Each run's overall is stored directly as diagnostics.overall_judge_score (0.6197 and 0.792); the per-category column is the stored per-category judge scores.

Why we show both and pick neither

The two runs use the same reader, the same retrieval depth, and the same embeddings on the structured config — yet the 0323 run reports much higher per-category judge scores while its token-F1 is lower (e.g. single-session-user F1 0.154 on 0323 vs 0.521 on 0327). Higher judge accuracy paired with lower token overlap is the signature of a more lenient judge pass: the judge accepted answers the stricter pass rejected, without the answers actually matching the references more closely.
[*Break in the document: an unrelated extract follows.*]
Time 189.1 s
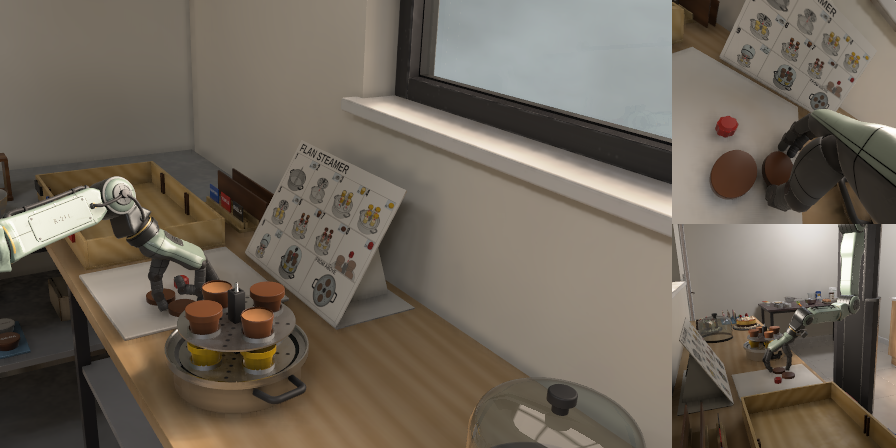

This is the same leniency effect documented in The Judge Says Yes Too Easily — an LLM judge's strictness can swing the headline number by tens of points without the underlying retrieval changing at all. Without a frozen judge-prompt hash, we cannot say which pass is the "correct" one. So we present the ≈0.62 / ≈0.79 band and assert neither as canonical. When the gpt-5 protocol run lands with a frozen judge, it will replace both.

Known asymmetries

  • Backbone gap. Top published systems use frontier models (Hindsight on Gemini-3 Pro, others on gpt-4o); our measured runs used gpt-5-mini. The fixed-judge protocol exists to remove this confound — until it runs, cross-system comparison is not apples-to-apples.
  • Self-reported vs measured-by-us. Published competitor numbers (Hindsight ≈91.4, EverMemOS ≈83.0, TiMem ≈76.9, GPT-4o RAG top-10 ≈71.4, GPT-4o full-context ≈60.6, Mem0 ≈65.0) come from each system's own judge and backbone. They are reference points, not a single ranking against our numbers. Several widely-cited figures were corrected against primary sources (e.g. the GPT-4o RAG "72.0" is not in the paper — Table 2's best GPT-4o @10 is 71.4; the Llama-3.1-8B "45.4" is not a cell in the paper; the MemGPT "15.8" is from a vendor blog, not Wu et al.).
  • Abstention coverage. The protocol describes 7 question types including abstention; the variant-s run we cite contained only the 6 non-abstention types (500 instances). So our numbers do not exercise the false-premise refusal case.
  • Judge identity matters more than the dataset here. As the discrepancy above shows, on this benchmark the judge configuration can move the headline more than the memory engine does. Any single number without a judge-prompt hash should be read skeptically — including ours.

By Edward Izgorodin · last updated 2026-06-21.